Shapeless is a powerful and at times, a difficult-to-watch character study that highlights the ability of horror to discuss the most difficult subjects in a way that foregrounds the individual.

4 out of 5 stars

4 out of 5 stars

Shapeless will be available to Own or Rent from 19th September

The Razing

An exercise in confined filmmaking that yields mixed results.

Synopsis: A group of estranged friends gather for a night of tradition which takes a deadly turn after old secrets and wounds resurface.

The Razing is a curious film in that for the most part it confines its characters to one room while also trying to build a wider world around it. It is often a compelling device for horror, the increasing tension and claustrophobia driving characters to increasingly desperate acts. The Razing leans into this tradition, trapping warring characters in a lavish space, removing them from the escalating concerns of the outside world.

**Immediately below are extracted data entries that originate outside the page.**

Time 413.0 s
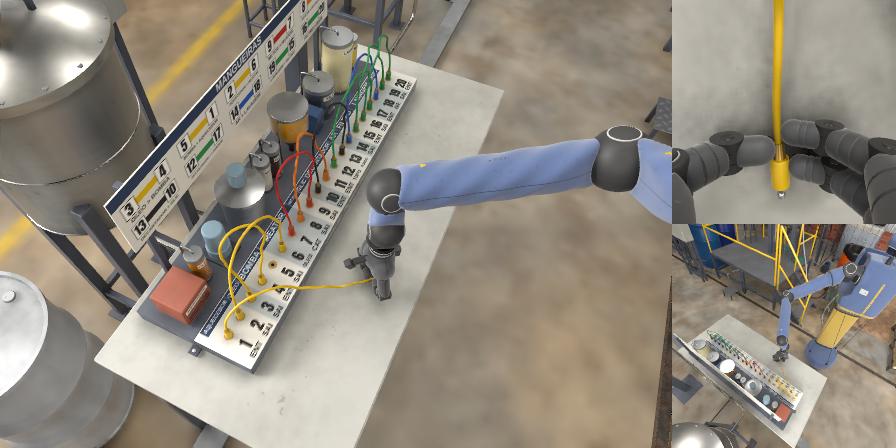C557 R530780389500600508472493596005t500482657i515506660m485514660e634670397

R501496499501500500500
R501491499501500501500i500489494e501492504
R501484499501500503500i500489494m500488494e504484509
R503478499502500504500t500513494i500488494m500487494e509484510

The clever thing that The Razing does is introduce characters who are so clearly in crisis and cannot stand to be around one another from the outset, with the sniping starting almost immediately. These scenarios always lead you to wonder, as a viewer, how any of these people are friends or why they are still in contact, but the film sets out that these are a group mainly connected by a dark past, attending out of obligation rather than genuine desire to be around one another. Remaining within the confines of the room The Razing manages to blend the current day with their pasts, offering context and development. This is achieved by having two separate timelines operating within the space, one of the present and one of the past, in which characters’ younger selves walk seamlessly into the same space, taking the viewer across timelines in mere moments.

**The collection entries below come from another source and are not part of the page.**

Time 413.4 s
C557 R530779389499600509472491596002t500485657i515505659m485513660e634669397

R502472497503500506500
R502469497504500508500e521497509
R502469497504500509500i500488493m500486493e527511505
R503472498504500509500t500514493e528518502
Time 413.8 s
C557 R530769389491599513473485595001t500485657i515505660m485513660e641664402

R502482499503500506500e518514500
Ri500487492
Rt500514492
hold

Early on, an overwhelming soundtrack holds the viewer at arm’s length, with booming music overpowering dialogue at times. With an already fractured group and tense conversation, this never quite lets you find a connection to the characters. This does, in some ways, add to the overall effect, only allowing you to find out the secrets between them as the group fractures. The setting too, is excellent, with the rich surroundings providing a clashing backdrop for the excesses and conflict taking place. The details of the acts taking place outside of the room are horrific,

Where the film struggles, for me, is using a near-constantly roaming camera. In some sections, like a move around the room to signify a timeline shift, this is an elegant way of moving between threads, as is the use of split-screen early on, visualising their conflict in an intriguing way. However, as the film progresses the camera is scarcely still, constantly exploring the space, even moving when characters are delivering monologues. The overall effect is a kind of queasy feeling normally reserved for found-footage films. A little more stability would go a long way in providing more connection with the characters and an ability to focus on performances, too. To some degree, you can understand the desire to offset the dialogue-heavy scenes and add some dynamic movement, but several sections are in need of moments of stillness to allow the horror to truly sink in.

While The Razing fully understands and portrays the horror of other people, some technical choices are likely to leave some overwhelmed and distant.

3 out of 5 stars

3 out of 5 stars

The Razing is distributed by Gravitas Ventures and will be released on September 27th, 2022 to TVOD and DVD and on SVOD and AVOD 90 days after.